Private pension officials ask ECB to fund economic recovery in Romania
The Association of Romania’s Privately Managed Pensions (APAPR) has recently asked for the Eurobonds issued by Romania to be included in the European Central Bank’s (ECB) procurement programme for euro area countries.
According to an APAPR press statement, the action was carried out by APAPR in collaboration with similar entities from Croatia and Bulgaria, via PensionsEurope, the European federation of private pension funds, of which the Romanian organisation has been a member since 2008.
The organisation notes that if the letter sent to the European Commission and the ECB is successful, government bonds issued in euros by Romania will be eligible for purchase by the European Central Bank, with the effect of injecting billions of euros into the Romanian economy, stabilising and reducing the costs at which Romania borrows off foreign markets and implicitly supporting the economy and jobs in the country. In addition, ECB’s support for the prices of the Romanian Eurobonds will have a positive impact on the value of the assets of private pension plans.
According to APAPR, with the administrative closure of a large part of the European and global economy caused by the Covid-19 health crisis, the European Union has devised a program to support euro area economies by ECB injecting liquidity through the purchase of government securities, the PEPP – Pandemic Emergency Purchase Programme. Although Romania is not yet a member of the Eurozone, APAPR argued in its letters that, given the firm commitment to join the Eurozone, Romania deserves to qualify for the programme, along with Bulgaria and Croatia, both of which have already joined the ERM2 mechanism, the antechamber to the Eurozone.
The statutes of ECB and the European treaties show that the role of the European Central Bank is to support the sustainable economic development of all EU member states, not just of those in the Eurozone. Like Bulgaria and Croatia, Romania has set 2024 as a target for a switchover to the euro, according to official government strategies, and it has been carrying out reforms to meet the formal conditions to join the Eurozone.
Also, the central banks of the mentioned countries are part of the ECB system, participating to the capital of ECB.
“This approach of APAPR in support of Romania and the Romanian economy is by no means the first of its kind.
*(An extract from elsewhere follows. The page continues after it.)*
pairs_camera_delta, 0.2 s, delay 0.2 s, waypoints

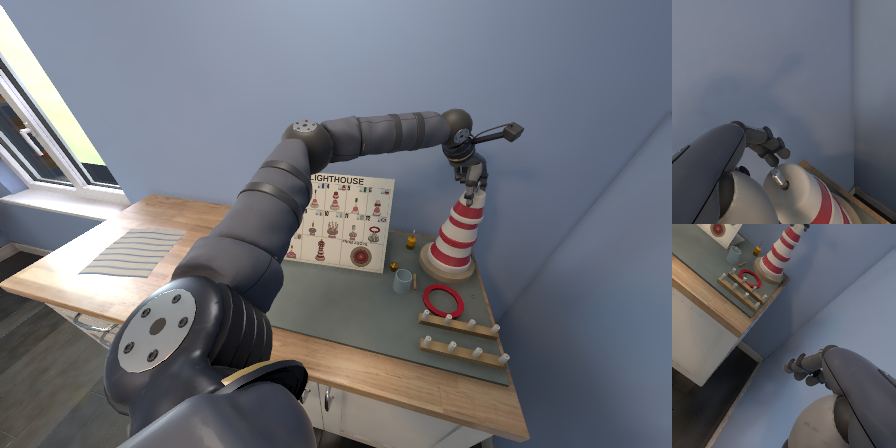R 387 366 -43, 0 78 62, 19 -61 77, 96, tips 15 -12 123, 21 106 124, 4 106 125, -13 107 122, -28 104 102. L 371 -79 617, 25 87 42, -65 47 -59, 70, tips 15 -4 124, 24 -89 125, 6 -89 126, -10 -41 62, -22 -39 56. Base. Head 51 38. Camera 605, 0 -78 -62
Another relevant and similar example is the success of APAPR in convincing the European Union during the previous economic crisis of 2008-2011 to exclude contributions from the national budget to the Pillar II private pensions of Romanians in computing the government deficit and public debt, in order to give oxygen to public finances and continue to allow a sustainable and efficient amass of financial resources in order to supplement the public pension for millions of citizens,” explains Radu Craciun, the chairman of APAPR.
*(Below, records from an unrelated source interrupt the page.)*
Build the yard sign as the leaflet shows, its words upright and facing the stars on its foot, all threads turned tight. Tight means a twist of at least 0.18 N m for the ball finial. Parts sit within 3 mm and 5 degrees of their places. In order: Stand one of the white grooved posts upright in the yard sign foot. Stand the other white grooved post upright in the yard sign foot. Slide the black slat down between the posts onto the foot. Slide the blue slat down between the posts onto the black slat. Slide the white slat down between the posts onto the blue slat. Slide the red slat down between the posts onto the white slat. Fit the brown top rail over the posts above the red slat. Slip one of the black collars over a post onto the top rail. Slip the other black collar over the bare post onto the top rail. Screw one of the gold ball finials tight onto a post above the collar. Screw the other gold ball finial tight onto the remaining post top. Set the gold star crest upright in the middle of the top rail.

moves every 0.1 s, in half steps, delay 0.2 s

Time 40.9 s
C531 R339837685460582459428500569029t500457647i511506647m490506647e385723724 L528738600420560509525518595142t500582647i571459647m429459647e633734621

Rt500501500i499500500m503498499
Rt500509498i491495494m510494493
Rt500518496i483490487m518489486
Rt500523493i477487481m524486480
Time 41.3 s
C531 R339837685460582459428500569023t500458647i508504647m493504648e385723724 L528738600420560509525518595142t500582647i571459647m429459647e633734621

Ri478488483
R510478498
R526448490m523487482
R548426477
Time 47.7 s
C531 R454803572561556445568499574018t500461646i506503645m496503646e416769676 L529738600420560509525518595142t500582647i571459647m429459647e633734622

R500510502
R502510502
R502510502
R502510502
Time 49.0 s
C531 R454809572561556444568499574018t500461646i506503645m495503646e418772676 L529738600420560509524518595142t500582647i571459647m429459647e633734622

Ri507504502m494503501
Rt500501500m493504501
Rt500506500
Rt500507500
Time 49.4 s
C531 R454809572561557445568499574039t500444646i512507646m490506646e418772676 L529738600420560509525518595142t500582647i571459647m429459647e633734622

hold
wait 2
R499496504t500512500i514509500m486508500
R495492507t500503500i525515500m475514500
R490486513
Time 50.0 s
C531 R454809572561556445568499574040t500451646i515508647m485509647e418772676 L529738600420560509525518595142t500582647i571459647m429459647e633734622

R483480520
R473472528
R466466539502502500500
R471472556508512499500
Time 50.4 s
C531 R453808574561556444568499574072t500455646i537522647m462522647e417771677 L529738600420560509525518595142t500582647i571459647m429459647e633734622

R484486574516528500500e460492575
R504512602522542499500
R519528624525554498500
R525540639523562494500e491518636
In addition, the expansion of the PEPP by including Romanian Eurobonds will stimulate the Romanian government to accelerate reforms towards the adoption of the euro (nominal convergence), with positive effects on real convergence as well, that is on deep integration of the Romanian economy with the European single market. It would also allow Romania, Bulgaria and Croatia to continue to relax monetary policy and lending conditions, facilitating access of government, citizens and companies to stable and accessible funding for investment and growth.